Audio correctness (levels, noise floor, spacing, consistency)
Text correctness (the spoken audio matches the manuscript, including pacing and boundaries)

Most workflows treat these as separate. AMS tries to unify them by making “text ↔ audio alignment” a first-class artifact.

Design goals

Repeatable pipeline: deterministic artifacts, stable outputs
Extensible architecture: CLI now, UI/daemon later
Language/tool flexibility: use the best tool for each job
- ASR/alignment where ML helps
- DSP where low-level performance matters
- .NET orchestration for workflow, DI, composition, and host flexibility

Pipeline Overview

AMS runs in stages: ASR → anchor discovery → transcript indexing → hydration → forced alignment → timing merge, outputting JSON artifacts at each step so you can debug or swap stages.

Stages and artifacts

ASR stage
- Produces initial word/token timings from audio
- Output example: chapter.asr.json
Alignment stage
- Identifies reliable anchor points between manuscript and ASR output
- Builds transcript index and hydrated transcript mapping
- Output examples:
  - chapter.align.anchors.json
  - chapter.align.tx.json
  - chapter.align.hydrate.json
Forced alignment stage (MFA)
- Refines timings with phoneme/word boundary precision
- Produces TextGrid + analysis artifacts
Timing merge
- Merges MFA timing back into the hydrated transcript artifacts
- Produces “final timing truth” suitable for QC automation

Why artifact-first matters

Artifact-first pipelines are debuggable:

If ASR is wrong, you can see it
If anchors drift, you can inspect the anchor file
If MFA fails due to OOV words, you can inspect the dictionary generation output

This is the difference between a “magic black box” and a professional pipeline.

Architecture

AMS is structured around use-case commands (single responsibility entry points) and hostable orchestration services, so the exact same core can power CLI, web UI, or a future daemon.

Solution Structure

The 9-project solution separates concerns across hosts and core:

Ams.sln
├── Ams.Core           # Domain library - all pipeline logic
├── Ams.Cli            # CLI host with Cocona commands
├── Ams.Web            # Blazor Server SSR host
├── Ams.Web.Client     # Blazor WebAssembly client
├── Ams.Web.Api        # Web API endpoints
├── Ams.UI.Avalonia    # Cross-platform desktop UI
└── Ams.Tests          # Test project

Runtime vs Services Architecture

The architecture separates Runtime (contained execution units) from Services (orchestration):

Runtime = Self-contained contexts that own state and artifacts
- Workspace, BookContext, ChapterContext, AudioBufferContext
Services = Orchestration layer that coordinates runtime + external tools
- AsrService, FFmpegService, AlignmentService

This separation enables different hosts (CLI, Web, Desktop) to share all business logic.

IWorkspace Interface

The key abstraction that enables multi-host architecture:

public interface IWorkspace
{
    /// <summary>
    /// Root directory for this workspace (typically the book folder).
    /// </summary>
    string RootPath { get; }

    /// <summary>
    /// The long-lived book context for this workspace.
    /// </summary>
    BookContext Book { get; }

    /// <summary>
    /// Convenience accessor for the chapter manager.
    /// </summary>
    ChapterManager Chapters => Book.Chapters;

    /// <summary>
    /// Opens (or creates) a chapter context with the supplied options.
    /// </summary>
    ChapterContextHandle OpenChapter(ChapterOpenOptions options);
}

Each host implements this interface: CliWorkspace, BlazorWorkspace, AvaloniaWorkspace. The same Ams.Core powers all of them.
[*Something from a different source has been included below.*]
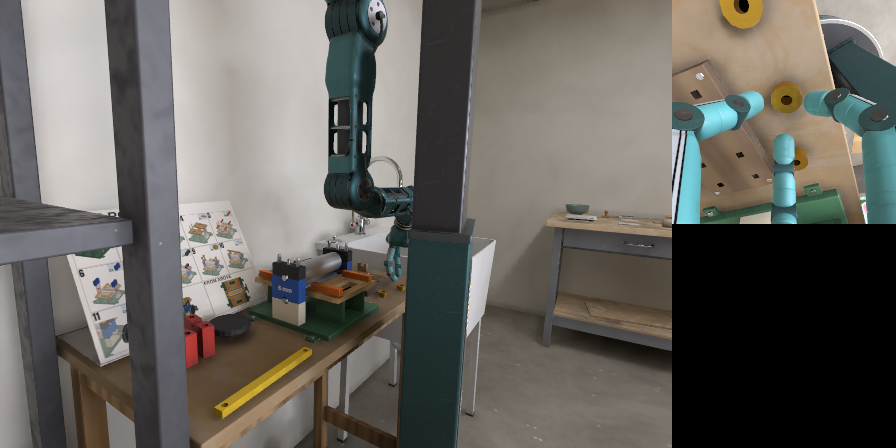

Manager → Context → Documents Pattern

Runtime follows a consistent hierarchy:

Manager - Owns multiple contexts with cursor-based navigation
Context - Single execution context with lifecycle (book, chapter, audio buffer)
Documents - Multiple document slots with lazy loading and dirty tracking

public sealed class ChapterDocuments
{
    private readonly DocumentSlot<TranscriptIndex> _transcript;
    private readonly DocumentSlot<HydratedTranscript> _hydratedTranscript;
    private readonly DocumentSlot<AnchorDocument> _anchors;
    private readonly DocumentSlot<AsrResponse> _asr;
    private readonly DocumentSlot<PauseAdjustmentsDocument> _pauseAdjustments;
    private readonly DocumentSlot<TextGridDocument> _textGrid;

    // Each slot provides lazy loading, dirty tracking, and persistence
    internal bool IsDirty =>
        _transcript.IsDirty ||
        _hydratedTranscript.IsDirty ||
        _anchors.IsDirty /* ... */;
}

This enables efficient memory management—ChapterManager uses LRU eviction to bound memory when processing books with many chapters.
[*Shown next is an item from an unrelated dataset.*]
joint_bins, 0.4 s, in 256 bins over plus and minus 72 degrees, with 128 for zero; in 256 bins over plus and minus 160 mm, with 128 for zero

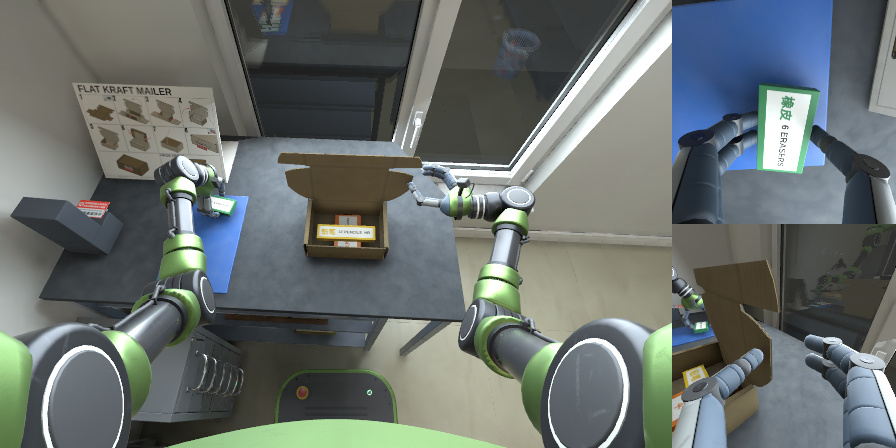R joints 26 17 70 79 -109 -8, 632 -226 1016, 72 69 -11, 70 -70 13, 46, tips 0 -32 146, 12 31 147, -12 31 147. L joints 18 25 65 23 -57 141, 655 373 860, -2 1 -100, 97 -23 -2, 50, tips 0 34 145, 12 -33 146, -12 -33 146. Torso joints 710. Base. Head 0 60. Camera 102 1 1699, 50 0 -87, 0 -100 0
Alignment: Anchors, Indexing, Hydration

The alignment strategy is built around finding “high-confidence” anchor points and then expanding into a full manuscript-to-audio map.

Anchor Discovery with LIS

Anchors are stable points where text and ASR strongly agree. The algorithm uses n-gram matching with Longest Increasing Subsequence (LIS) to ensure monotonicity:

public static IReadOnlyList<Anchor> SelectAnchors(
    IReadOnlyList<string> bookTokens,
    IReadOnlyList<int> bookSentenceIndex,
    IReadOnlyList<string> asrTokens,
    AnchorPolicy policy)
{
    // Find unique n-gram matches (book position, ASR position)
    var anchors = Collect(bookTokens, bookSentenceIndex, asrTokens, n,
        okBook: list => list.Count == 1,  // Unique in book
        okAsr: list => list.Count == 1,   // Unique in ASR
        policy);

    // Density control: relax uniqueness if too few anchors
    if (anchors.Count < desired && n > 2)
    {
        var subPolicy = policy with { NGram = n - 1 };
        anchors = SelectAnchors(bookTokens, bookSentenceIndex, asrTokens, subPolicy);
    }

    // Monotonicity: LIS ensures anchors don't "cross"
    anchors.Sort((x, y) => x.Bp.CompareTo(y.Bp));
    var lisPairs = LisByAp(anchors.Select(a => (a.Bp, a.Ap)).ToList());
    return lisPairs.Select(p => new Anchor(p.bp, p.ap)).ToList();
}

This prevents alignment drift across long chapters by establishing “checkpoint” positions that both streams agree on.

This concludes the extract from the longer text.